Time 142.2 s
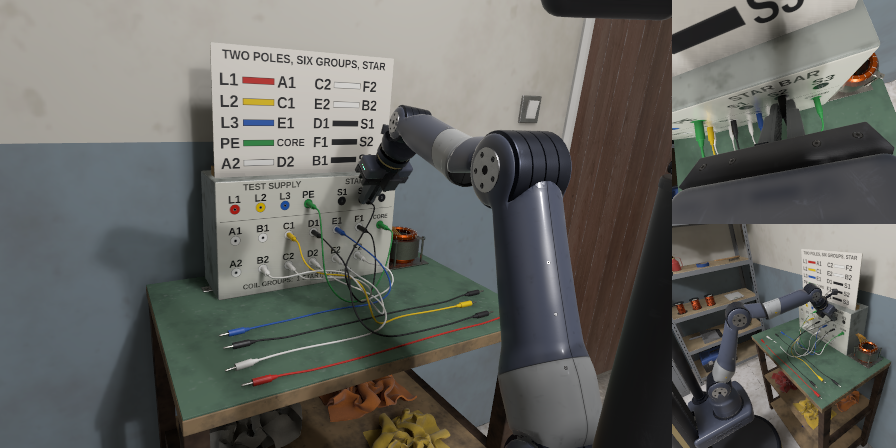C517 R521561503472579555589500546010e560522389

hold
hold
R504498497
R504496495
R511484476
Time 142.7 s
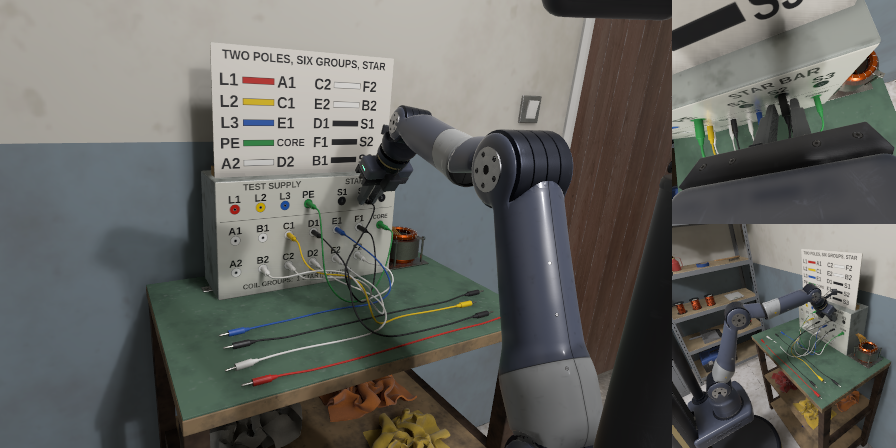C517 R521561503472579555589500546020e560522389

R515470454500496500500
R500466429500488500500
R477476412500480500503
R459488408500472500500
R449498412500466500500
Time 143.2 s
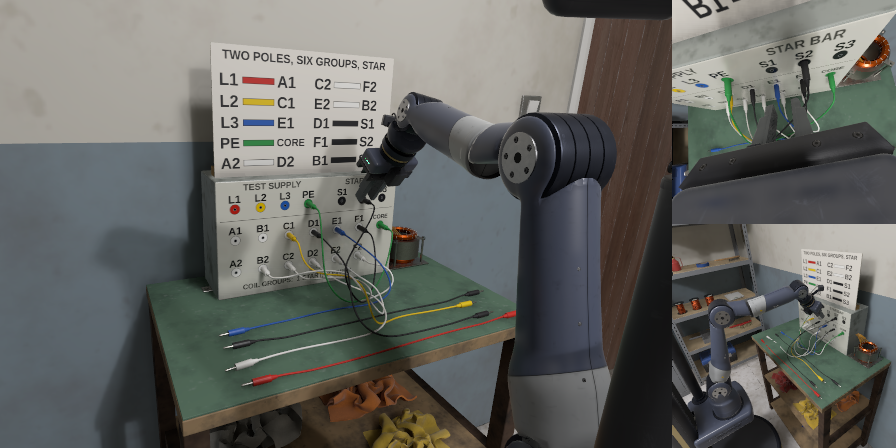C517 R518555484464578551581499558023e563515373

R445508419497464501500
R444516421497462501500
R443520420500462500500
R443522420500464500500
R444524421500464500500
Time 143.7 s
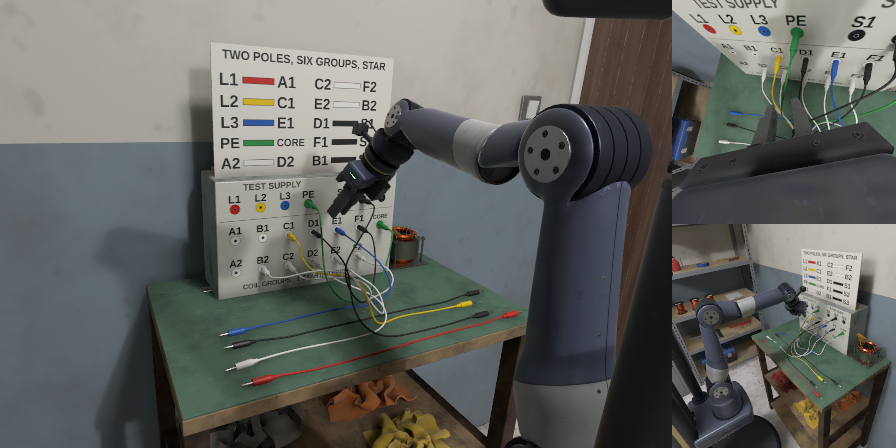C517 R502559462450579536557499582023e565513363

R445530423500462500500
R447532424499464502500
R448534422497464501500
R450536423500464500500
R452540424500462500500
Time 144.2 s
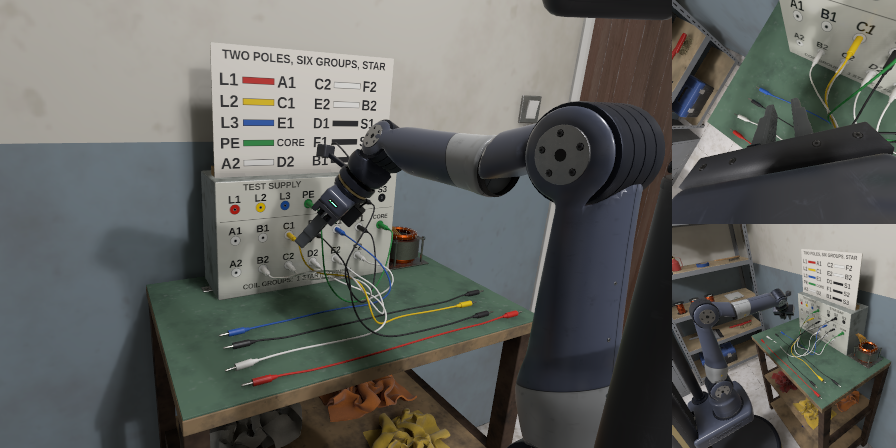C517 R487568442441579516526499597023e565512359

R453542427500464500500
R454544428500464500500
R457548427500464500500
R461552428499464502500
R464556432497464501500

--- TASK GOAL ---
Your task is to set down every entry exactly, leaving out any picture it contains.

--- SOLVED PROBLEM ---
Time 142.2 s
C517 R521561503472579555589500546010e560522389

hold
hold
R504498497
R504496495
R511484476
Time 142.7 s
C517 R521561503472579555589500546020e560522389

R515470454500496500500
R500466429500488500500
R477476412500480500503
R459488408500472500500
R449498412500466500500
Time 143.2 s
C517 R518555484464578551581499558023e563515373

R445508419497464501500
R444516421497462501500
R443520420500462500500
R443522420500464500500
R444524421500464500500
Time 143.7 s
C517 R502559462450579536557499582023e565513363

R445530423500462500500
R447532424499464502500
R448534422497464501500
R450536423500464500500
R452540424500462500500
Time 144.2 s
C517 R487568442441579516526499597023e565512359

R453542427500464500500
R454544428500464500500
R457548427500464500500
R461552428499464502500
R464556432497464501500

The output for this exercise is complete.